Patiënten met varices hebben verhoogde kans op tromboflebitis (oppervlakkige veneuze trombose): steriele ontsteking in een oppervlakkige vene ten gevolge van een trombus. De risicofactoren zijn hetzelfde als voor DVT: een recente operatie, trauma, immobilisatie, zwangerschap, postnatale periode, obesitas, maligniteit, voorgeschiedenis van trombose of tromboflebitis, het gebruik van orale anticonceptiva of hormoonvervangende behandeling bij overgangsklachten en aangeboren verhoogde stollingsneiging. Bij tromboflebitis is risico op DVT en longembolie verhoogd, met name als deze zich proximaal bevindt in de v. saphena magna (boven de knie), verwijs deze patiënten naar internist/chirurg/dermatoloog.

  • Symptomen: Tromboflebitis kenmerkt zich door een acuut ontstane rode, gezwollen, (druk)pijnlijke, verharde streng in het verloop van een oppervlakkige vene, meestal een variceuze vene. Beenomtrek is niet toegenomen en er is geen koorts.
  • Beloop/behandeling: Geneest spontaan binnen enkele weken. Geef NSAID’s om uitbreiding te voorkomen en tegen pijn.
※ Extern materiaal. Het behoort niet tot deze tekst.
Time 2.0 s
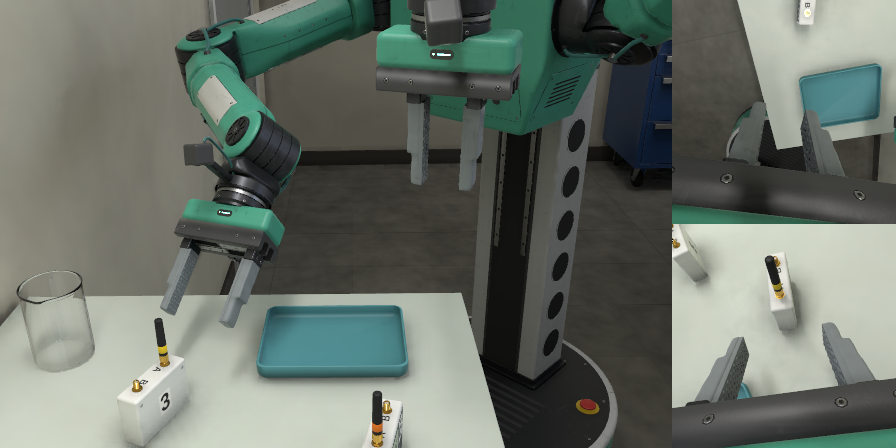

Patiënt mag gewoon lopen, rust is niet nodig. Compressiebehandeling met kousen kan. Expressie van trombus kan in de eerste dagen snelle pijnverlichting geven, kan huisarts zelf doen (verdoven en incideren van het ontstoken vat om daarna de trombus eruit de drukken).

Een varicesbloeding is een zeldzame maar ernstige complicatie. Door de heftigheid van de bloeding kan deze met een arteriële bloeding worden verward. Treedt meestal posttraumatisch op. Stelp de bloeding met het been hoog terwijl de patiënt ligt.

Dit is een classificatie voor varices. Dit is een indeling op basis van kliniek (C) en etiologie (E) met uitbreiding van anatomische (A) en pathofysiologische (P) bevindingen bij duplex. Het is te uitgebreid voor praktisch nut, maar de C van het lichamelijk onderzoek is wel gemakkelijk vast te stellen, en bovendien relevant voor verzekeringen: C3 t/m C6 worden vergoed door zorgverzekeraar.

C-klassen spataders:

Geen zichtbare of palpabele afwijkingen, maar evt. wel pijn of zwaar gevoel in benen

C0

Teleangiëctasieën of reticulaire venen

C1

Varices (zichtbaar en palpabel)

C2

Oedeem (zonder trofische veranderingen)

C3

Trofische huidveranderingen door veneuze ziekte: 

Pigmentatie, eczeem

Dermatoliposclerosis, atrophie blanche

C4a C4b

Genezen ulcus

C5

Actief, veneus ulcus

C6

Therapeutische elastische kousen worden onderscheiden in 4 verschillende drukklassen. De kousen worden enkel overdag gedragen. ’s Nachts de benen invetten met cetomacrogol bij jeuk/uitdroging.

  • Klasse I (15-21 mm Hg druk): bij varices zonder oedeem
  • Klasse II (23-32 mm Hg druk): bij varices met enig oedeem
  • Klasse III (34-46 mm Hg druk): bij varices met fors oedeem, ernstige CVI, nabehandeling veneuze ulcera, patiënten met DVT in voorgeschiedenis
  • Klasse IV (>49 mm Hg druk): status na posttrombotisch ulcus cruris of lymfoedeem

De tweedelijnsbehandelingen voor varices zijn:

  • Sclerocompressietherapie (dichtspuiten): dichtspuiten van een spatader zodat deze afsluit en door het lichaam wordt opgeruimd.
  • Echogeleide schuimsclerose (foam): net als dichtspuiten, maar dan met foam.
  • Chirurgisch strippen met crossectomie (“strippen”): door chirurg gehele spatader te verwijderen (onder narcose of ruggenprik)
  • Ambulante flebectomie (volgens Muller): net als strippen, maar op kleinere spataderen en door dermatoloog, onder lokale verdoving
  • Endovasculaire laserbehandeling (EVLT): onder lokale verdoving een laserdraad transcutaan in de vene zetten waarna de vene van binnenuit wordt dichtgebrand, daarna zal het lichaam het opruimen
  • Radiofrequente ablatie (RFA): onder lokale verdoving katheter aanbrengen in de spatader en van binnenuit dichtbranden.